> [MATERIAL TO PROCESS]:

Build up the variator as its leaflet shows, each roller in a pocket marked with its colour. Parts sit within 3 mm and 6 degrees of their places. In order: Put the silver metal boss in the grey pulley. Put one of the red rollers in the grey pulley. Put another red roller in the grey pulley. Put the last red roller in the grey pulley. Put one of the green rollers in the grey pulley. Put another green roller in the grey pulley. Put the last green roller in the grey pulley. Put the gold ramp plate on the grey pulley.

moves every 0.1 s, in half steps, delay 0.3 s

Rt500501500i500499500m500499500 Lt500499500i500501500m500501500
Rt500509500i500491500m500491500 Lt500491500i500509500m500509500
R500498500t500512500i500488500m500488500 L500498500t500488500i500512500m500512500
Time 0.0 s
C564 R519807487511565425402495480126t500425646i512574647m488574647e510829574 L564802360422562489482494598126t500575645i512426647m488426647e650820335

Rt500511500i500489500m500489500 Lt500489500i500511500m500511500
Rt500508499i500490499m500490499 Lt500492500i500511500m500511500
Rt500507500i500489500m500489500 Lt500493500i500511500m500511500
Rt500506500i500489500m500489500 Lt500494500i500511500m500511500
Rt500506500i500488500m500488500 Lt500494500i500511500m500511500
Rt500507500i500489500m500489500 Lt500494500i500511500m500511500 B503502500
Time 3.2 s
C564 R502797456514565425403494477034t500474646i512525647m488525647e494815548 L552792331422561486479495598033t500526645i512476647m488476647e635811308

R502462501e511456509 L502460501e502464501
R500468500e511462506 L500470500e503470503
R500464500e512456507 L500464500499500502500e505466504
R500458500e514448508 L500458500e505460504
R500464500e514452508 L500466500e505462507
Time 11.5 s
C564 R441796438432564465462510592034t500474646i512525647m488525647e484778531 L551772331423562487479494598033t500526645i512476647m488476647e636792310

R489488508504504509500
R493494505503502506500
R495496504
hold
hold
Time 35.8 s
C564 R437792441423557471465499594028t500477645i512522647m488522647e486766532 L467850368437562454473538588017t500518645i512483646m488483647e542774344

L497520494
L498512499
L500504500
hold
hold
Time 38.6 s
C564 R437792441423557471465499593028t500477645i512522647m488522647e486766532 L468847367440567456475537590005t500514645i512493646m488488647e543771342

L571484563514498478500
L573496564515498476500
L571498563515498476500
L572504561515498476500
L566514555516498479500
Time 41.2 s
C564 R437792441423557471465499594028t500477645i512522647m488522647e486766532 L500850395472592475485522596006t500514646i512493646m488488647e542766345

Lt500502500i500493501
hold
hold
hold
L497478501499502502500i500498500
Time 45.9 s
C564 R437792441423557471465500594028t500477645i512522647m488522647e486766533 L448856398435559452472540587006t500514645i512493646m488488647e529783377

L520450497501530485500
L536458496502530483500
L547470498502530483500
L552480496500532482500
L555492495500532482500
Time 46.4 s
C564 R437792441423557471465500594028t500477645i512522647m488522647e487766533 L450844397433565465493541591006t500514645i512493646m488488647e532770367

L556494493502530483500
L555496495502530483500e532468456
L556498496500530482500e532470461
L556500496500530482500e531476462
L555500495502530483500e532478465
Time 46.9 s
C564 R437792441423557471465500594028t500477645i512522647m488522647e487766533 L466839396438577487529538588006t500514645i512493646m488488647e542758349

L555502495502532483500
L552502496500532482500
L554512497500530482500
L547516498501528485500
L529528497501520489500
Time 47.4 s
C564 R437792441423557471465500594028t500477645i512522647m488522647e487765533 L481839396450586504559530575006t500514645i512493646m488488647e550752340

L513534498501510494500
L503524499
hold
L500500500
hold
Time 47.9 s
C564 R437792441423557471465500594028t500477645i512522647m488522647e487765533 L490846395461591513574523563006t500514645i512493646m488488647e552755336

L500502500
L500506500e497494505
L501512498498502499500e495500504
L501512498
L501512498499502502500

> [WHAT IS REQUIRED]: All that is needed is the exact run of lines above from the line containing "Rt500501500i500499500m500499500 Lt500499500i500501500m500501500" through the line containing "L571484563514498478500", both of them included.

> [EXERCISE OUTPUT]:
Rt500501500i500499500m500499500 Lt500499500i500501500m500501500
Rt500509500i500491500m500491500 Lt500491500i500509500m500509500
R500498500t500512500i500488500m500488500 L500498500t500488500i500512500m500512500
Time 0.0 s
C564 R519807487511565425402495480126t500425646i512574647m488574647e510829574 L564802360422562489482494598126t500575645i512426647m488426647e650820335

Rt500511500i500489500m500489500 Lt500489500i500511500m500511500
Rt500508499i500490499m500490499 Lt500492500i500511500m500511500
Rt500507500i500489500m500489500 Lt500493500i500511500m500511500
Rt500506500i500489500m500489500 Lt500494500i500511500m500511500
Rt500506500i500488500m500488500 Lt500494500i500511500m500511500
Rt500507500i500489500m500489500 Lt500494500i500511500m500511500 B503502500
Time 3.2 s
C564 R502797456514565425403494477034t500474646i512525647m488525647e494815548 L552792331422561486479495598033t500526645i512476647m488476647e635811308

R502462501e511456509 L502460501e502464501
R500468500e511462506 L500470500e503470503
R500464500e512456507 L500464500499500502500e505466504
R500458500e514448508 L500458500e505460504
R500464500e514452508 L500466500e505462507
Time 11.5 s
C564 R441796438432564465462510592034t500474646i512525647m488525647e484778531 L551772331423562487479494598033t500526645i512476647m488476647e636792310

R489488508504504509500
R493494505503502506500
R495496504
hold
hold
Time 35.8 s
C564 R437792441423557471465499594028t500477645i512522647m488522647e486766532 L467850368437562454473538588017t500518645i512483646m488483647e542774344

L497520494
L498512499
L500504500
hold
hold
Time 38.6 s
C564 R437792441423557471465499593028t500477645i512522647m488522647e486766532 L468847367440567456475537590005t500514645i512493646m488488647e543771342

L571484563514498478500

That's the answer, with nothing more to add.